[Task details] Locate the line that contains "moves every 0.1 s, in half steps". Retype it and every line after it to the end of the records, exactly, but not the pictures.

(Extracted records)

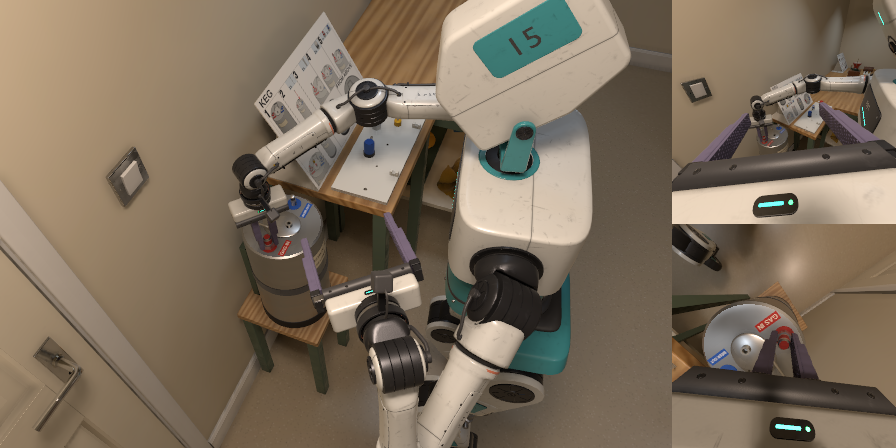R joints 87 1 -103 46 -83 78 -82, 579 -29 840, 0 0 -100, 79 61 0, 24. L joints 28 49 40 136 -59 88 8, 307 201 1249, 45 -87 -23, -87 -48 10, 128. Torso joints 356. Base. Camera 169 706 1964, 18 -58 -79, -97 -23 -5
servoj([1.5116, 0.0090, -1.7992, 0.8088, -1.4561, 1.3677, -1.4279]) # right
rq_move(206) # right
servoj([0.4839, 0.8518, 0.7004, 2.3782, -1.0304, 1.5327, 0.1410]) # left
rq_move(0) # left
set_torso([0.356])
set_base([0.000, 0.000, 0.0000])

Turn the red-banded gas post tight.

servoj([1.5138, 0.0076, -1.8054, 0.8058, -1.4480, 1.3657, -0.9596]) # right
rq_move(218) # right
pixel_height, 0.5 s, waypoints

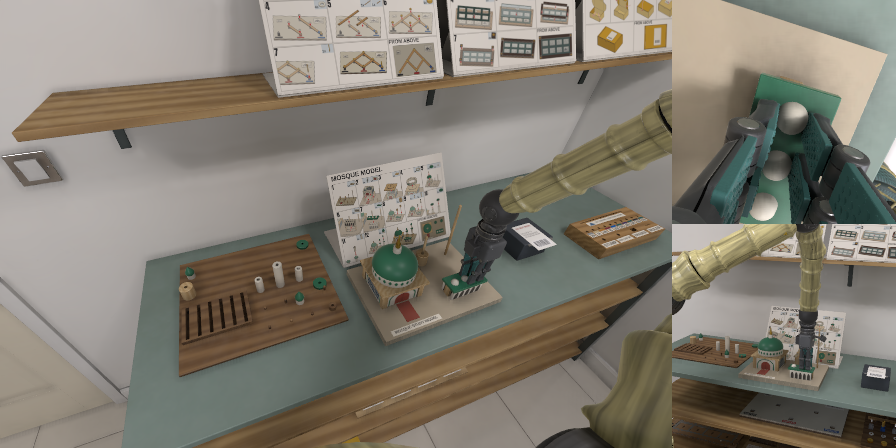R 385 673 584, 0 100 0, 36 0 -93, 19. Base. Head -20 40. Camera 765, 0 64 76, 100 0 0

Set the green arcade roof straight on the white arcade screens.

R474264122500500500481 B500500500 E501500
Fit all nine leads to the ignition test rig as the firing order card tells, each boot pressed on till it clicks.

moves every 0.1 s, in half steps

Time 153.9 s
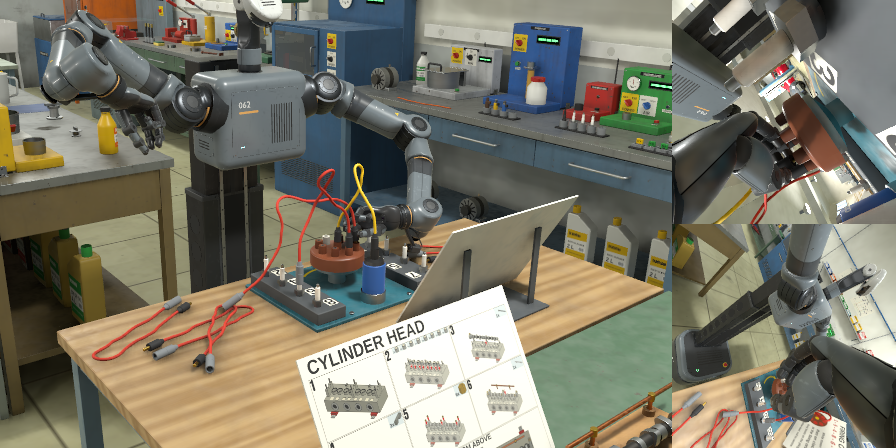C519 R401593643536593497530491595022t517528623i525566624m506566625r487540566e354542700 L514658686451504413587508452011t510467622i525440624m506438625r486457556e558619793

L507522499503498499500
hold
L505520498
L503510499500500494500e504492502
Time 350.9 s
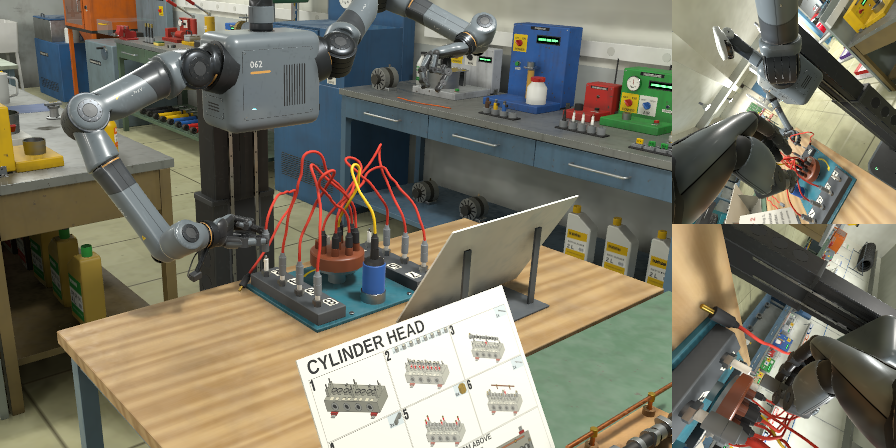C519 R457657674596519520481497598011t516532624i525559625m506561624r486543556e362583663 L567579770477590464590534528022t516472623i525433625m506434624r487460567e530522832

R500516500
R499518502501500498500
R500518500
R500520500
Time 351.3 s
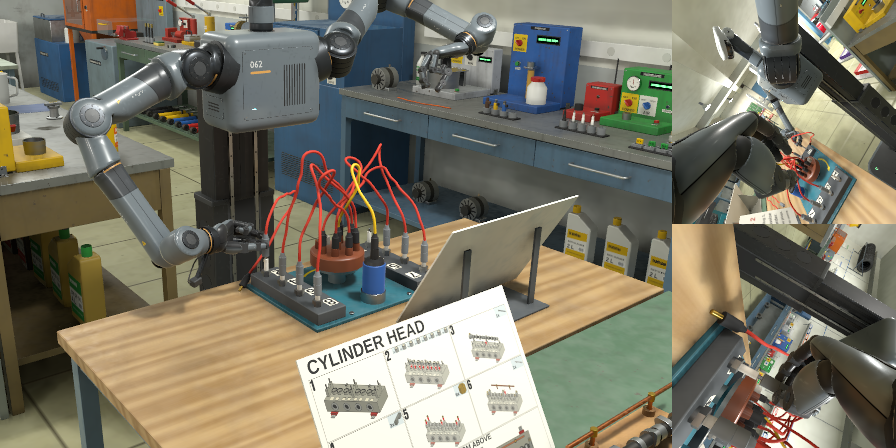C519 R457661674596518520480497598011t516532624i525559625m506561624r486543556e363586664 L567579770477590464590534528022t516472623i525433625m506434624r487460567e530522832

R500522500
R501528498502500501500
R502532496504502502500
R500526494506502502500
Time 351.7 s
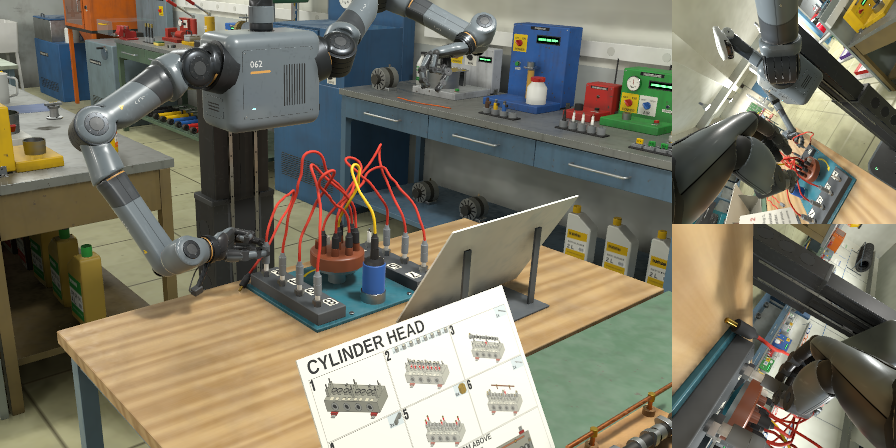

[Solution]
moves every 0.1 s, in half steps

Time 153.9 s
C519 R401593643536593497530491595022t517528623i525566624m506566625r487540566e354542700 L514658686451504413587508452011t510467622i525440624m506438625r486457556e558619793

L507522499503498499500
hold
L505520498
L503510499500500494500e504492502
Time 350.9 s
C519 R457657674596519520481497598011t516532624i525559625m506561624r486543556e362583663 L567579770477590464590534528022t516472623i525433625m506434624r487460567e530522832

R500516500
R499518502501500498500
R500518500
R500520500
Time 351.3 s
C519 R457661674596518520480497598011t516532624i525559625m506561624r486543556e363586664 L567579770477590464590534528022t516472623i525433625m506434624r487460567e530522832

R500522500
R501528498502500501500
R502532496504502502500
R500526494506502502500
Time 351.7 s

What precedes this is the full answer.